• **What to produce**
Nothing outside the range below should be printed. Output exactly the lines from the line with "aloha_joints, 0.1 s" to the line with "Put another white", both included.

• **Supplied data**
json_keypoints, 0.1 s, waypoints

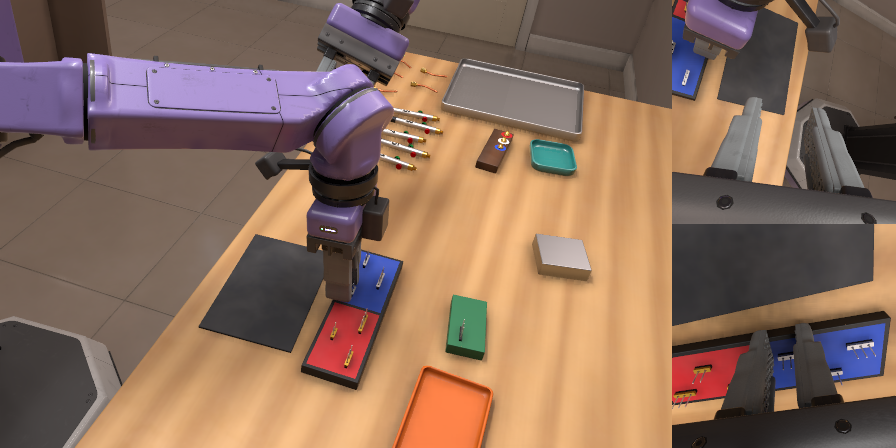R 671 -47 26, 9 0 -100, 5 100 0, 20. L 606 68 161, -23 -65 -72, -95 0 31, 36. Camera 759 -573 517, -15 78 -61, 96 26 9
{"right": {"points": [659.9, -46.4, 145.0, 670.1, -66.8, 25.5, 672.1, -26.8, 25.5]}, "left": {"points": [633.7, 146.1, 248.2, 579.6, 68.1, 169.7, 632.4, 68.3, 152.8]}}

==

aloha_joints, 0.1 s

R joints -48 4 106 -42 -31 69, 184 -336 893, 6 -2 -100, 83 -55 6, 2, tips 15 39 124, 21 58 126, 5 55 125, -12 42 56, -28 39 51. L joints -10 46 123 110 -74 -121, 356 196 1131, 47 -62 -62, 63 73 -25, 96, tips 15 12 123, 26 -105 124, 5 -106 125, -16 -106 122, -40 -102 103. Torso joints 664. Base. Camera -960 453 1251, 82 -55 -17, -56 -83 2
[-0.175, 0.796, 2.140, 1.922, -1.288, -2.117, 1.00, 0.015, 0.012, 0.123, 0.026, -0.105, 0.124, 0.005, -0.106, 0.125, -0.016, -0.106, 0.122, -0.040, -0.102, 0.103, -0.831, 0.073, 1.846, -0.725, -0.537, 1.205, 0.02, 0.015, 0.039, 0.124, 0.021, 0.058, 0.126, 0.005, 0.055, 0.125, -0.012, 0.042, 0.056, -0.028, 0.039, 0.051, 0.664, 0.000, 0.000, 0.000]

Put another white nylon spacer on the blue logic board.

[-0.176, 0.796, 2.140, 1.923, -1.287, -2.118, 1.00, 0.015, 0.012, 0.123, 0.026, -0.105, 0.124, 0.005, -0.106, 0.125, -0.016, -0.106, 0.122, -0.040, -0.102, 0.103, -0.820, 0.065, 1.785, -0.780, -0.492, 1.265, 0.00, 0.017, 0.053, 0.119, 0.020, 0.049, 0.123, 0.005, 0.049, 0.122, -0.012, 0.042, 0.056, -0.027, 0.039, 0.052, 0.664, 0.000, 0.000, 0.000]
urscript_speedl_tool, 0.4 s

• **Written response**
aloha_joints, 0.1 s

R joints -48 4 106 -42 -31 69, 184 -336 893, 6 -2 -100, 83 -55 6, 2, tips 15 39 124, 21 58 126, 5 55 125, -12 42 56, -28 39 51. L joints -10 46 123 110 -74 -121, 356 196 1131, 47 -62 -62, 63 73 -25, 96, tips 15 12 123, 26 -105 124, 5 -106 125, -16 -106 122, -40 -102 103. Torso joints 664. Base. Camera -960 453 1251, 82 -55 -17, -56 -83 2
[-0.175, 0.796, 2.140, 1.922, -1.288, -2.117, 1.00, 0.015, 0.012, 0.123, 0.026, -0.105, 0.124, 0.005, -0.106, 0.125, -0.016, -0.106, 0.122, -0.040, -0.102, 0.103, -0.831, 0.073, 1.846, -0.725, -0.537, 1.205, 0.02, 0.015, 0.039, 0.124, 0.021, 0.058, 0.126, 0.005, 0.055, 0.125, -0.012, 0.042, 0.056, -0.028, 0.039, 0.051, 0.664, 0.000, 0.000, 0.000]

Put another white nylon spacer on the blue logic board.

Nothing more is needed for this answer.